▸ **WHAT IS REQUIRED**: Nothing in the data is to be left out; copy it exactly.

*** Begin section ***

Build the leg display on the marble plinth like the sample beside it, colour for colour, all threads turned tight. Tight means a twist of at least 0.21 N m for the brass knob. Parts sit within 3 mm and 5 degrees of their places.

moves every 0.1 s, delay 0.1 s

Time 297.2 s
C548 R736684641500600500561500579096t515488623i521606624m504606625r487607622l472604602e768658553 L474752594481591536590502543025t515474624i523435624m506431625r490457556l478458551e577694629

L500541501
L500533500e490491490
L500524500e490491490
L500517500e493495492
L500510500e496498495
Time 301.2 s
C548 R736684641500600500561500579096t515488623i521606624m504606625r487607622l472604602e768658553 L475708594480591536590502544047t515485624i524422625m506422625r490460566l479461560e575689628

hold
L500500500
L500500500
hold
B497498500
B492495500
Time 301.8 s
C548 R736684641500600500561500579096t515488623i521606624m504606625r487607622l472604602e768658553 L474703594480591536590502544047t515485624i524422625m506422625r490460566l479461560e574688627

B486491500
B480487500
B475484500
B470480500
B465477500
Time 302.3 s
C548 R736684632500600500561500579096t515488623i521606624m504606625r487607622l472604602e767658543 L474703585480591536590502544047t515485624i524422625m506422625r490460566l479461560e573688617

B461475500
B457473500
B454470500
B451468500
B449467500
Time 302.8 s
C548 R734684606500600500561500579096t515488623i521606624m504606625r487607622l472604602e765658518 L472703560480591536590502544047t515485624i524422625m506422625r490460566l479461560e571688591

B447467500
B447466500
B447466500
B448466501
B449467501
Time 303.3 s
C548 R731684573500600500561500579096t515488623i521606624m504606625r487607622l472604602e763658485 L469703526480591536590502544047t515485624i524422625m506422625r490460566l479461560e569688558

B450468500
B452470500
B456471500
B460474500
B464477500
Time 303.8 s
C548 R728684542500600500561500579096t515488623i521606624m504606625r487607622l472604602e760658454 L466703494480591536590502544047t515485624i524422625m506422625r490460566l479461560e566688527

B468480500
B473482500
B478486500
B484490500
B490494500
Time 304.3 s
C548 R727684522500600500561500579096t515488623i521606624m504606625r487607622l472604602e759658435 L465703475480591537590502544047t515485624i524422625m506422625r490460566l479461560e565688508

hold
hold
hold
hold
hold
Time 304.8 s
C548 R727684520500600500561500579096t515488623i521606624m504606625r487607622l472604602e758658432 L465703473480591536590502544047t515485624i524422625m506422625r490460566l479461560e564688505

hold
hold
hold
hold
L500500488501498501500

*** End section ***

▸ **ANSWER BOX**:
Build the leg display on the marble plinth like the sample beside it, colour for colour, all threads turned tight. Tight means a twist of at least 0.21 N m for the brass knob. Parts sit within 3 mm and 5 degrees of their places.

moves every 0.1 s, delay 0.1 s

Time 297.2 s
C548 R736684641500600500561500579096t515488623i521606624m504606625r487607622l472604602e768658553 L474752594481591536590502543025t515474624i523435624m506431625r490457556l478458551e577694629

L500541501
L500533500e490491490
L500524500e490491490
L500517500e493495492
L500510500e496498495
Time 301.2 s
C548 R736684641500600500561500579096t515488623i521606624m504606625r487607622l472604602e768658553 L475708594480591536590502544047t515485624i524422625m506422625r490460566l479461560e575689628

hold
L500500500
L500500500
hold
B497498500
B492495500
Time 301.8 s
C548 R736684641500600500561500579096t515488623i521606624m504606625r487607622l472604602e768658553 L474703594480591536590502544047t515485624i524422625m506422625r490460566l479461560e574688627

B486491500
B480487500
B475484500
B470480500
B465477500
Time 302.3 s
C548 R736684632500600500561500579096t515488623i521606624m504606625r487607622l472604602e767658543 L474703585480591536590502544047t515485624i524422625m506422625r490460566l479461560e573688617

B461475500
B457473500
B454470500
B451468500
B449467500
Time 302.8 s
C548 R734684606500600500561500579096t515488623i521606624m504606625r487607622l472604602e765658518 L472703560480591536590502544047t515485624i524422625m506422625r490460566l479461560e571688591

B447467500
B447466500
B447466500
B448466501
B449467501
Time 303.3 s
C548 R731684573500600500561500579096t515488623i521606624m504606625r487607622l472604602e763658485 L469703526480591536590502544047t515485624i524422625m506422625r490460566l479461560e569688558

B450468500
B452470500
B456471500
B460474500
B464477500
Time 303.8 s
C548 R728684542500600500561500579096t515488623i521606624m504606625r487607622l472604602e760658454 L466703494480591536590502544047t515485624i524422625m506422625r490460566l479461560e566688527

B468480500
B473482500
B478486500
B484490500
B490494500
Time 304.3 s
C548 R727684522500600500561500579096t515488623i521606624m504606625r487607622l472604602e759658435 L465703475480591537590502544047t515485624i524422625m506422625r490460566l479461560e565688508

hold
hold
hold
hold
hold
Time 304.8 s
C548 R727684520500600500561500579096t515488623i521606624m504606625r487607622l472604602e758658432 L465703473480591536590502544047t515485624i524422625m506422625r490460566l479461560e564688505

hold
hold
hold
hold
L500500488501498501500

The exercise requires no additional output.